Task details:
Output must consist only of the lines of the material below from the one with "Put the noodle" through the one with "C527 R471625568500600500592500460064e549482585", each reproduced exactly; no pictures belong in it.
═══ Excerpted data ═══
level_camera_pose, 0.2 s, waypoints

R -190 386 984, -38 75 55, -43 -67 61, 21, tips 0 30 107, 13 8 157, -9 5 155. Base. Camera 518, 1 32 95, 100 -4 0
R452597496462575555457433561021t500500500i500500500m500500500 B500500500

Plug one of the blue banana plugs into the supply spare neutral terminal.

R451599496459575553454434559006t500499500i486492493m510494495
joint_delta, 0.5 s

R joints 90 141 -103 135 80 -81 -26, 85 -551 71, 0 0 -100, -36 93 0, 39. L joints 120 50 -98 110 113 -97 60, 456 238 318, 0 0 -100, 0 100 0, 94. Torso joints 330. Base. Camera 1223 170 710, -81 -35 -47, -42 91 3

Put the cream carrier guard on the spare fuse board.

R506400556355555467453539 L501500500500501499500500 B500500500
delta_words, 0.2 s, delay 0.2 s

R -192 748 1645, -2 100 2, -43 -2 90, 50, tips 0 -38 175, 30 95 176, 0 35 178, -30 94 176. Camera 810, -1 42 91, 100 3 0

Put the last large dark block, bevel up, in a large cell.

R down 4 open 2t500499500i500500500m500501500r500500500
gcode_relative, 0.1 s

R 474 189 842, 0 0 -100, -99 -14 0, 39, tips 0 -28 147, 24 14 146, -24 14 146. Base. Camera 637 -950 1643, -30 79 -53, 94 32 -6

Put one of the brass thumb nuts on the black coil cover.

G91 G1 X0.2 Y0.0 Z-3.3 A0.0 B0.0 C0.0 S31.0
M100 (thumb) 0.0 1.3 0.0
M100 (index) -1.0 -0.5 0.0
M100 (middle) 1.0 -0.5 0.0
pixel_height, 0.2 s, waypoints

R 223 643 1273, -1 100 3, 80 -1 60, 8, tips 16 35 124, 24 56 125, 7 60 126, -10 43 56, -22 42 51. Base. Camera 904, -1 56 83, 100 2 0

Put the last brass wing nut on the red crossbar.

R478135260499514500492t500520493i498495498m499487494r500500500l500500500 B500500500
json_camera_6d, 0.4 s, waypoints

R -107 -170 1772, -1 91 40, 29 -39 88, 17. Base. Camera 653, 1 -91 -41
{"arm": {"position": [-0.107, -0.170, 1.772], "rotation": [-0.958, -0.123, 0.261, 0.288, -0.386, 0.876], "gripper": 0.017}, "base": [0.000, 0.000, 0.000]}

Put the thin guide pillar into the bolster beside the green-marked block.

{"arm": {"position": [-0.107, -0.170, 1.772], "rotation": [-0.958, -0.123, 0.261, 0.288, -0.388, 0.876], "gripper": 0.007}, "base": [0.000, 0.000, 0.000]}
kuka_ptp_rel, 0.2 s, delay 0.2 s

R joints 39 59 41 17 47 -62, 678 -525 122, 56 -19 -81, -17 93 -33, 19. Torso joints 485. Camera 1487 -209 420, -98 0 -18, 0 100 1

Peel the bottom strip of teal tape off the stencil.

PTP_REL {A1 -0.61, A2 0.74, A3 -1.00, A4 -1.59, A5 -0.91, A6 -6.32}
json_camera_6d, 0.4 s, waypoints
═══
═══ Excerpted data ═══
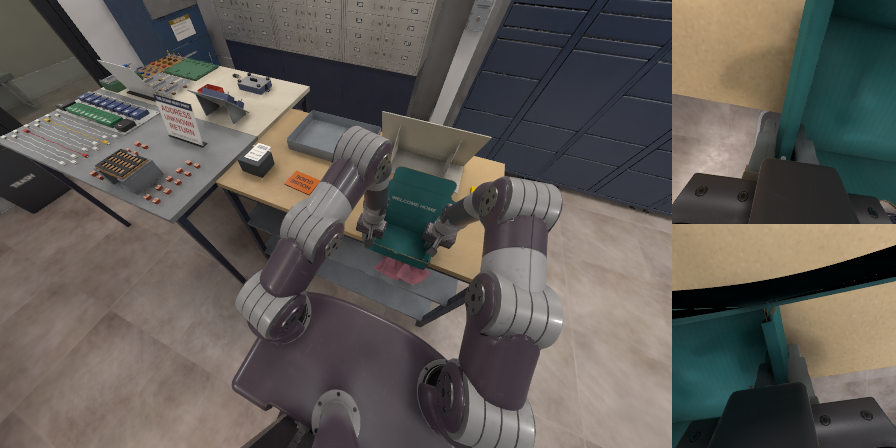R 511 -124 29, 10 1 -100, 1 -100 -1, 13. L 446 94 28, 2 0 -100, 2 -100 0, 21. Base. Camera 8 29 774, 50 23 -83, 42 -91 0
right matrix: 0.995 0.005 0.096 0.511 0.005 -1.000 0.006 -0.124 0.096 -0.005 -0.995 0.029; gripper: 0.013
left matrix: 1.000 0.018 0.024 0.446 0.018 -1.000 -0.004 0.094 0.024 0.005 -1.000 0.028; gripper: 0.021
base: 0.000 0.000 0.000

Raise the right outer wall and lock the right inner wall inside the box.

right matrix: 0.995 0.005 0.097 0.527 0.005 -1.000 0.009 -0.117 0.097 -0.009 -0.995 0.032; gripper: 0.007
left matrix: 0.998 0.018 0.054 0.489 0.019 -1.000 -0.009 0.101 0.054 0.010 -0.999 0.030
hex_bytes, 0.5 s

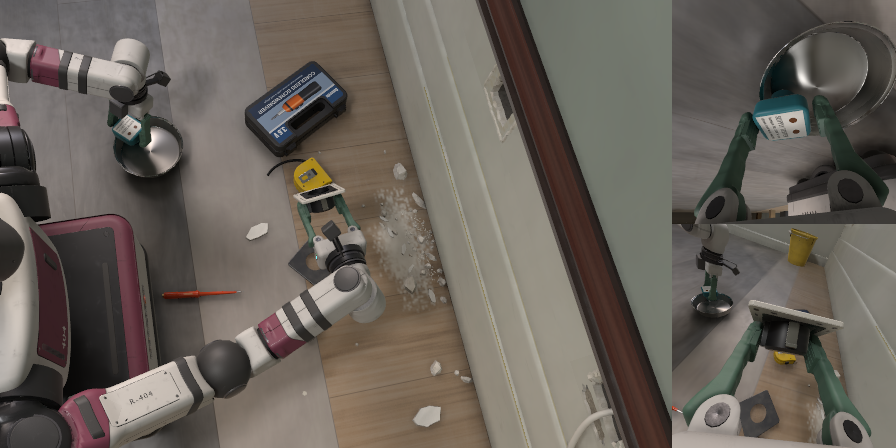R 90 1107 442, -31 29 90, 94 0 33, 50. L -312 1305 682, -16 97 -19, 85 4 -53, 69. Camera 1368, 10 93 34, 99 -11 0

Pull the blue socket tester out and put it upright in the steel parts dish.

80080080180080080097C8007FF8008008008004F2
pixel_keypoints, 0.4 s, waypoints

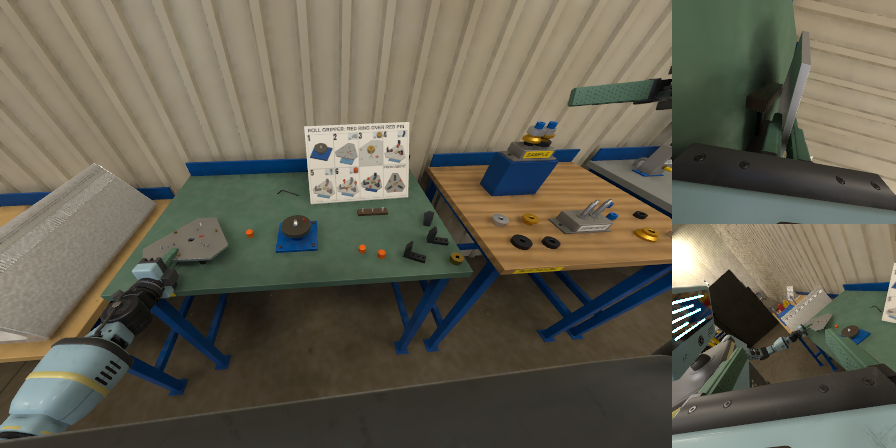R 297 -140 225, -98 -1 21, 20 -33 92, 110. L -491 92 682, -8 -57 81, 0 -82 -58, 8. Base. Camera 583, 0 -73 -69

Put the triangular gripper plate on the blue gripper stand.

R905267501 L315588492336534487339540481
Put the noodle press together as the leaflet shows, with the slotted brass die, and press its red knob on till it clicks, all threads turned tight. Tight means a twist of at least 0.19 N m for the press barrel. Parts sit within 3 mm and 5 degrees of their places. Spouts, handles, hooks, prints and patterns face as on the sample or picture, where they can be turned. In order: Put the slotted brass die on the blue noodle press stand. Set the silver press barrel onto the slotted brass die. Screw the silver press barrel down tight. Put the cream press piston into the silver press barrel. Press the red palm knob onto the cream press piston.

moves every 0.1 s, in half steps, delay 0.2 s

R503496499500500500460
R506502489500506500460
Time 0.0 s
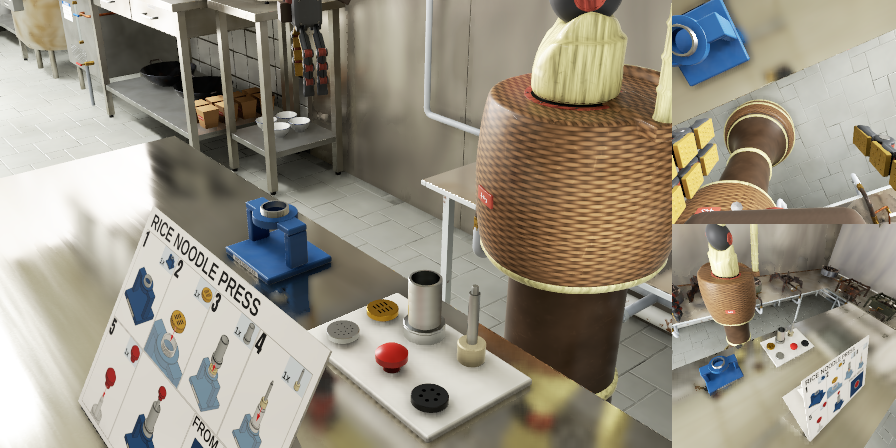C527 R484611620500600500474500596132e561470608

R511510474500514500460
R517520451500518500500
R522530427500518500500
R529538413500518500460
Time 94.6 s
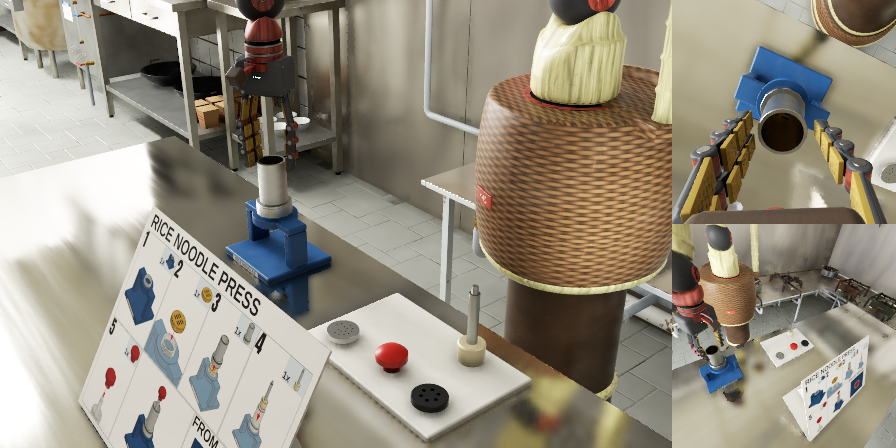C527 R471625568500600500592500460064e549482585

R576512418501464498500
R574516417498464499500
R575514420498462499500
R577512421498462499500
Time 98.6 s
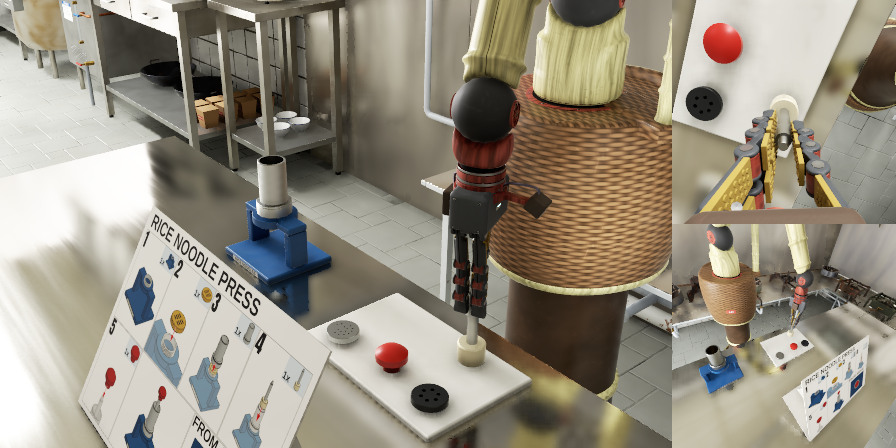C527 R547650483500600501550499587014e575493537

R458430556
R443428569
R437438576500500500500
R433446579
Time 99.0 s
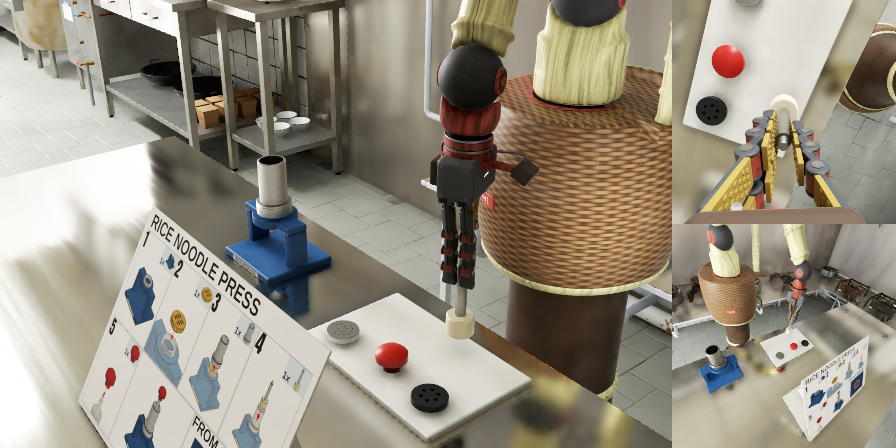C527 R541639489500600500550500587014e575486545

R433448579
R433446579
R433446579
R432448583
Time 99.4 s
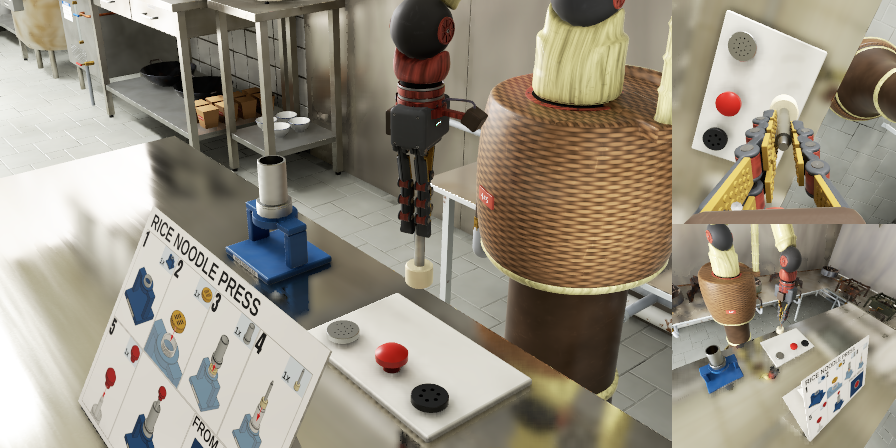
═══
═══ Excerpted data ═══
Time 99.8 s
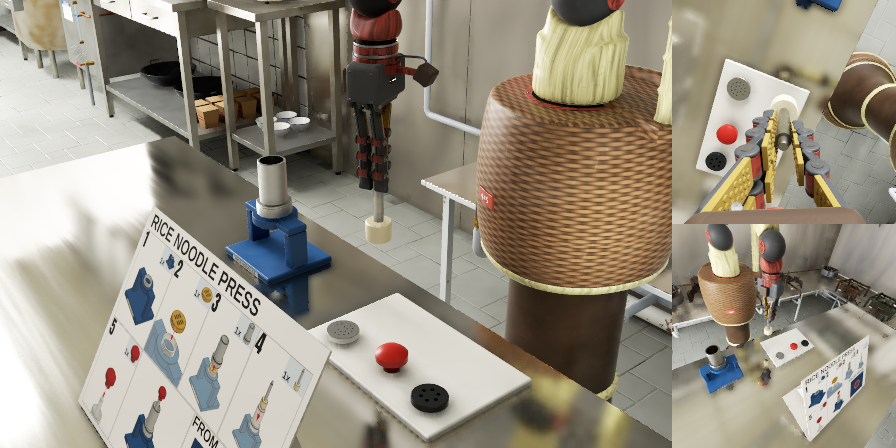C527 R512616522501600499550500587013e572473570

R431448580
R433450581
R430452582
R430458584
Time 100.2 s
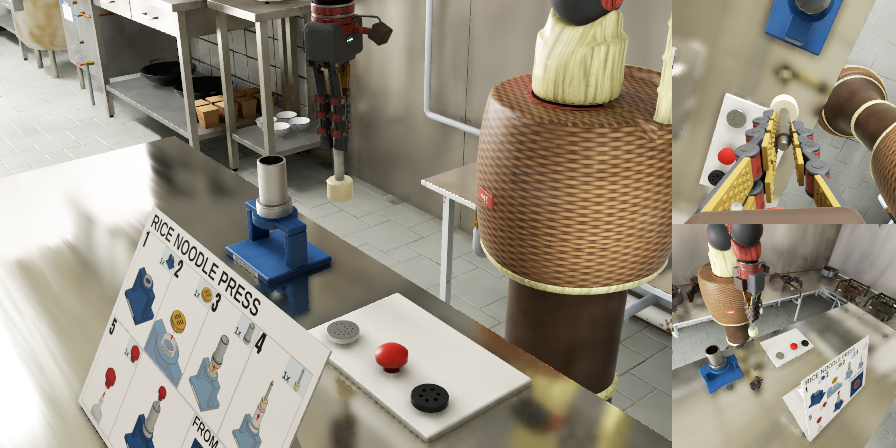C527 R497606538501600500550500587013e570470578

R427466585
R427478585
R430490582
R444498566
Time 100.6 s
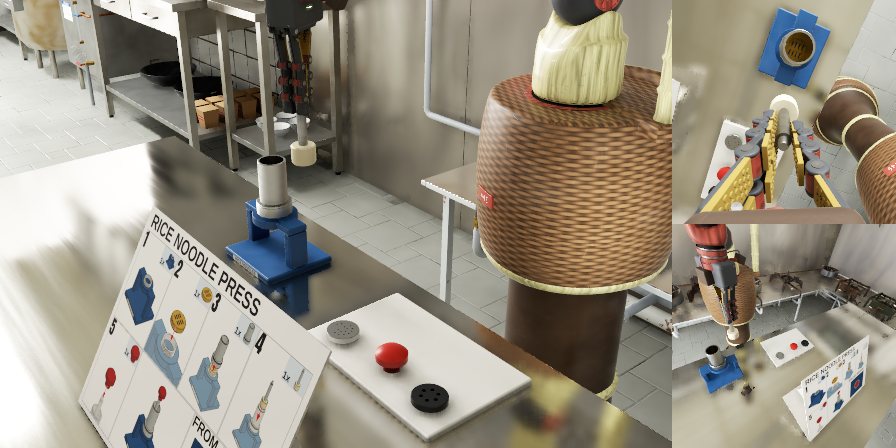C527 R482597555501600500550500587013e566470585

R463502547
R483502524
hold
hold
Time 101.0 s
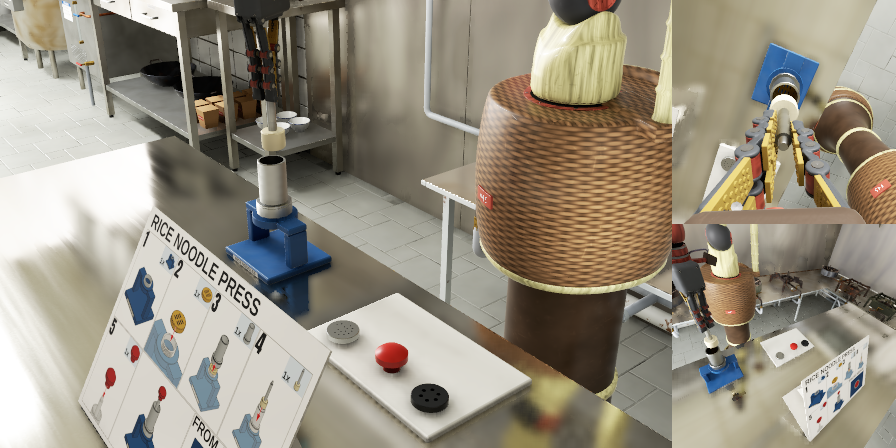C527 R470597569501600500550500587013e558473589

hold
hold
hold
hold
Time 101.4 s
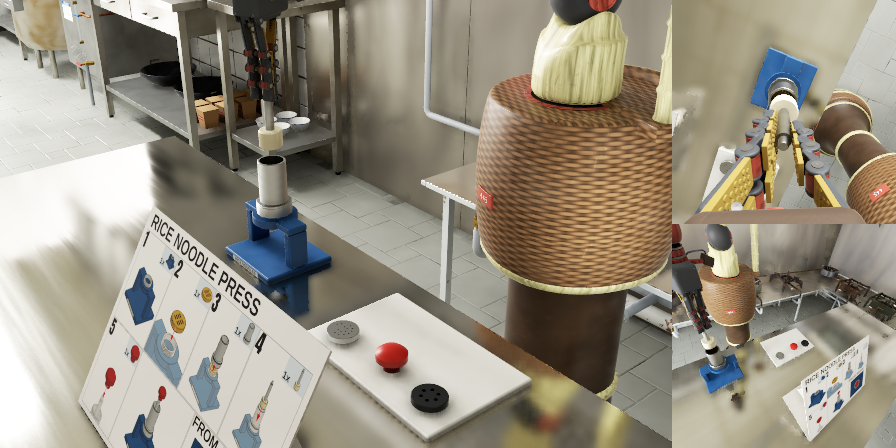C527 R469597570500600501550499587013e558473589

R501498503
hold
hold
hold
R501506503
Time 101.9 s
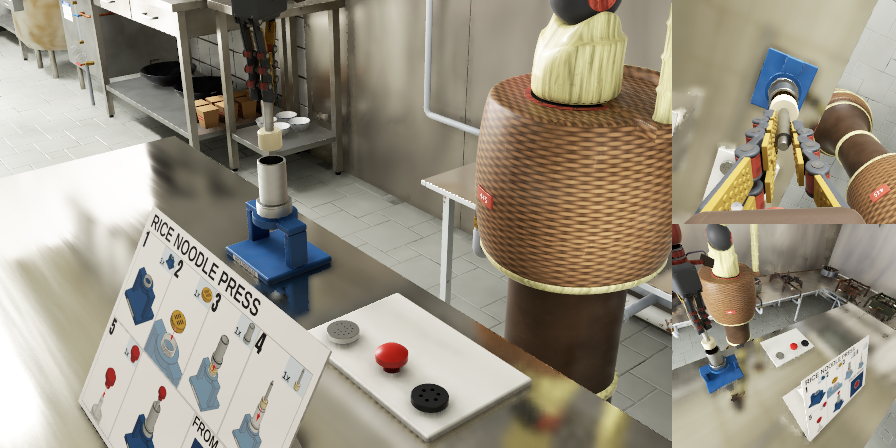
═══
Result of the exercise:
Put the noodle press together as the leaflet shows, with the slotted brass die, and press its red knob on till it clicks, all threads turned tight. Tight means a twist of at least 0.19 N m for the press barrel. Parts sit within 3 mm and 5 degrees of their places. Spouts, handles, hooks, prints and patterns face as on the sample or picture, where they can be turned. In order: Put the slotted brass die on the blue noodle press stand. Set the silver press barrel onto the slotted brass die. Screw the silver press barrel down tight. Put the cream press piston into the silver press barrel. Press the red palm knob onto the cream press piston.

moves every 0.1 s, in half steps, delay 0.2 s

R503496499500500500460
R506502489500506500460
Time 0.0 s
C527 R484611620500600500474500596132e561470608

R511510474500514500460
R517520451500518500500
R522530427500518500500
R529538413500518500460
Time 94.6 s
C527 R471625568500600500592500460064e549482585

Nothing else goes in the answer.